Mechanics ( SHM )

During the motion let at any instant the center of mass is displaced by an amount x to the left from the equilibrium. At this instant the elongation of the spring is 2x. The total energy of the system is a constant:
\dfrac{1}{2}mv^2 + \dfrac{1}{2}\cdot \dfrac{1}{2}mR^2\omega^2+\dfrac{1}{2}k(2x)^2=\text{ constant}
The first two terms represent the total kinetic energy, v being the center of mass velocity.

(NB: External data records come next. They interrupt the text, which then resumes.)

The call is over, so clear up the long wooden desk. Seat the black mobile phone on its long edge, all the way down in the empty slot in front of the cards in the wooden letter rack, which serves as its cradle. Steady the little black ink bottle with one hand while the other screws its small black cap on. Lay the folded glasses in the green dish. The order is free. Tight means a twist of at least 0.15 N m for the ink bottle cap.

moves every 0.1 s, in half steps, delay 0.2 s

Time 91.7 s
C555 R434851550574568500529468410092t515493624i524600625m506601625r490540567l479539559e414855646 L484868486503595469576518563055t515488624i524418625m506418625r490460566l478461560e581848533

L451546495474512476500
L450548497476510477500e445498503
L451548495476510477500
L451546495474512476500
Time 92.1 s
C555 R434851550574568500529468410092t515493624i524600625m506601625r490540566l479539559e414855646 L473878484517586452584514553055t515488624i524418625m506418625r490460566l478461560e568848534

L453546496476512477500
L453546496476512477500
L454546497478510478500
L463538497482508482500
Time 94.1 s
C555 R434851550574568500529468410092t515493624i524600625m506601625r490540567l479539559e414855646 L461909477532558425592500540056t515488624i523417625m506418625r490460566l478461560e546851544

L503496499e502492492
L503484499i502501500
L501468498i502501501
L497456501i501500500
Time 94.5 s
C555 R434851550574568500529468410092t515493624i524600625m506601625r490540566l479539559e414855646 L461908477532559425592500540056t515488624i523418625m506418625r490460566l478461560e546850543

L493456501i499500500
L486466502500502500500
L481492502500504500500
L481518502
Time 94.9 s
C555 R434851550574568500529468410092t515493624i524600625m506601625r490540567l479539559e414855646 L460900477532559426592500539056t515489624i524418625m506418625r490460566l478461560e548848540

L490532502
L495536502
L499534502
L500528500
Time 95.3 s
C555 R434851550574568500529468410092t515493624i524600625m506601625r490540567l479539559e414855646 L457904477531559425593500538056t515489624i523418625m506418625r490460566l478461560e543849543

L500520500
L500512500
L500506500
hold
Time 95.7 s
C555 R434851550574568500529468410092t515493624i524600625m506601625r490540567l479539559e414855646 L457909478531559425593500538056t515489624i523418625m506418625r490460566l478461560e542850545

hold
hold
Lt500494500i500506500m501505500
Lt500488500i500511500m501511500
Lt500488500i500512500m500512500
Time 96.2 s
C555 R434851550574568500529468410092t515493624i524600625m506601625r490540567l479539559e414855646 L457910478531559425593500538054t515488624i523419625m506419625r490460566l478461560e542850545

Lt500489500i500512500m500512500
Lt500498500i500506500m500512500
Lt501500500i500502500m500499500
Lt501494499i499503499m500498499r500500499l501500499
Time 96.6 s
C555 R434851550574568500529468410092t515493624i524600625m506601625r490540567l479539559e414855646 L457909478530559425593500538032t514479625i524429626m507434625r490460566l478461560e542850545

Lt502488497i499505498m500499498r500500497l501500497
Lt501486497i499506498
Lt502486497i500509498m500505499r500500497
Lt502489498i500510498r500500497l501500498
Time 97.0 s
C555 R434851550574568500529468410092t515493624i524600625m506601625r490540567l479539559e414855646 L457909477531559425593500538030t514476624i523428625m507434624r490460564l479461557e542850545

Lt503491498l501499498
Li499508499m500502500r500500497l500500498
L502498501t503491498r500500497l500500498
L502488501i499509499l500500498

Since there is pure rolling, therefore v=Rω. The above equation therefore becomes
\dfrac{1}{2}\cdot \dfrac{3}{2}mv^2+\dfrac{1}{2}k(2x)^2=\text{ constant}
Differentiating w.r.t. time t, we get
\dfrac{3}{2}mv\dfrac{\mathrm d v}{\mathrm dt}+4kx\dfrac{\mathrm dx}{\mathrm dt}=0
Since dx/dt = v, we get ultimately
\dfrac{3}{2}m\dfrac{\mathrm d^2 x}{\mathrm dt^2}+4kx=0
where I used the fact that d²x/dt² is same as dv/dt. Rearranging the terms we get finally
\dfrac{\mathrm d^2 x}{\mathrm dt^2}+\dfrac{8k}{3m}\,x=0\quad \Rightarrow\ \dfrac{\mathrm d^2x}{\mathrm dt^2}+\omega^2x=0
(Note that this omega is not the same as the angular speed for which I used the same symbol unfortunately)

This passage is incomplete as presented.